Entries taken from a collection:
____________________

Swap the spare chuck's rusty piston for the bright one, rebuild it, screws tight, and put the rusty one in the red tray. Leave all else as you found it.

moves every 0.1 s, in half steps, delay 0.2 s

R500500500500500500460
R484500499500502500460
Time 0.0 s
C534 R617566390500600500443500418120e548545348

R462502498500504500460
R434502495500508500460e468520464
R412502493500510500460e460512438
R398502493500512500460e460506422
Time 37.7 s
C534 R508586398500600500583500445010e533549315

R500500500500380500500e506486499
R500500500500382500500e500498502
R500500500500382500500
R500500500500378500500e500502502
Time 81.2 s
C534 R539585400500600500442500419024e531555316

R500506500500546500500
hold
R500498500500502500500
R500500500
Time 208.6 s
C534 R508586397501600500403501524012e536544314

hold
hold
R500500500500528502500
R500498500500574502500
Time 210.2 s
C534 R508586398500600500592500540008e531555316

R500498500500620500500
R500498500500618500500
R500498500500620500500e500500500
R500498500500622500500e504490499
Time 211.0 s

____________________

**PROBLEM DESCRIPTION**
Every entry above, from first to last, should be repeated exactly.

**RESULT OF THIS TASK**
Swap the spare chuck's rusty piston for the bright one, rebuild it, screws tight, and put the rusty one in the red tray. Leave all else as you found it.

moves every 0.1 s, in half steps, delay 0.2 s

R500500500500500500460
R484500499500502500460
Time 0.0 s
C534 R617566390500600500443500418120e548545348

R462502498500504500460
R434502495500508500460e468520464
R412502493500510500460e460512438
R398502493500512500460e460506422
Time 37.7 s
C534 R508586398500600500583500445010e533549315

R500500500500380500500e506486499
R500500500500382500500e500498502
R500500500500382500500
R500500500500378500500e500502502
Time 81.2 s
C534 R539585400500600500442500419024e531555316

R500506500500546500500
hold
R500498500500502500500
R500500500
Time 208.6 s
C534 R508586397501600500403501524012e536544314

hold
hold
R500500500500528502500
R500498500500574502500
Time 210.2 s
C534 R508586398500600500592500540008e531555316

R500498500500620500500
R500498500500618500500
R500498500500620500500e500500500
R500498500500622500500e504490499
Time 211.0 s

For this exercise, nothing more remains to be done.